Un triple anniversaire de portée mondiale
18 juillet, par4 septembre 1996, 4 novembre 2016 et 12 novembre 2016
Démarche inspirée par la Scandinavie
26 novembre 2025, par

Avec le Contrat d’engagement jeune (CEJ), l’insertion des 16-25 ans sans emploi ni formation entre dans une nouvelle ère. Au cœur du dispositif lancé en 2022 : 15 à 20 heures hebdomadaires d’activités obligatoires, en échange d’un accompagnement renforcé et d’une allocation pouvant atteindre 562 euros. Pour 300 000 jeunes concernés, dont une majorité suivis par les Missions locales, cette logique marque un tournant : passer d’une aide centrée sur le soutien à une démarche fondée sur l’engagement.
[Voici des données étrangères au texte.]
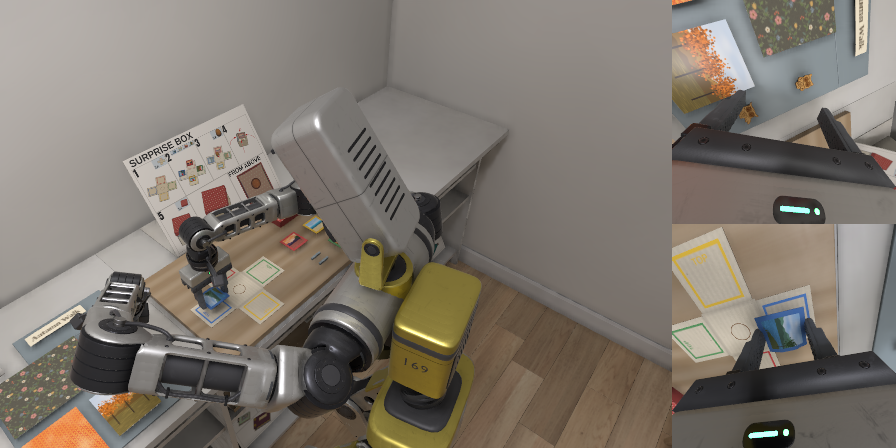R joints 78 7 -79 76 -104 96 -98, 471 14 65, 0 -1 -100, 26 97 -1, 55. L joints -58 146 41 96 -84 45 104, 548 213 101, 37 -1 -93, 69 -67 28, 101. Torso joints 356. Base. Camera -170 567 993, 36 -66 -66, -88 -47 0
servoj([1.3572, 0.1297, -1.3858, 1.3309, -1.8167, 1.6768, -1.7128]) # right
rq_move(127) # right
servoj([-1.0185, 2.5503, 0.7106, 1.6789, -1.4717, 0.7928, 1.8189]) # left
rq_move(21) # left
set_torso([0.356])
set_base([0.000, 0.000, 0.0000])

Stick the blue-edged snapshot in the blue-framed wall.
Voici le compte-rendu d’une étude réalisée à ce sujet intitulée « Conditionner l’accompagnement à des heures d’activités : le cas du contrat d’engagement jeune » réalisée par le Céreq et le Centre Universitaire de Recherches sur l’Action Publique et le Politique — Épistémologie & Sciences Sociales de l’Université de Picardie.
Cette obligation, inspirée de politiques scandinaves, vise à responsabiliser et à intensifier l’accompagnement. Mais sur le terrain, son application se révèle hétérogène. Selon les territoires et les offres locales, les heures validées vont des démarches personnelles (candidatures, recherches de formation) aux ateliers collectifs, en passant par les entretiens avec les conseillères. Ces dernières interprètent la règle de façon plus ou moins souple, intégrant parfois des actions plus larges, comme la préparation du permis ou des rendez-vous indispensables à la stabilisation du jeune.
Cette nouvelle exigence transforme profondément la relation d’accompagnement. Elle crée un effet de sélection à l’entrée, où motivation et autonomie deviennent déterminantes, et alourdit la charge administrative des conseillères, désormais sommées de comptabiliser chaque heure. Pour certains jeunes, la co-production constante de preuves d’activité peut paraître intrusive, voire décourageante lorsque les candidatures se multiplient sans retour.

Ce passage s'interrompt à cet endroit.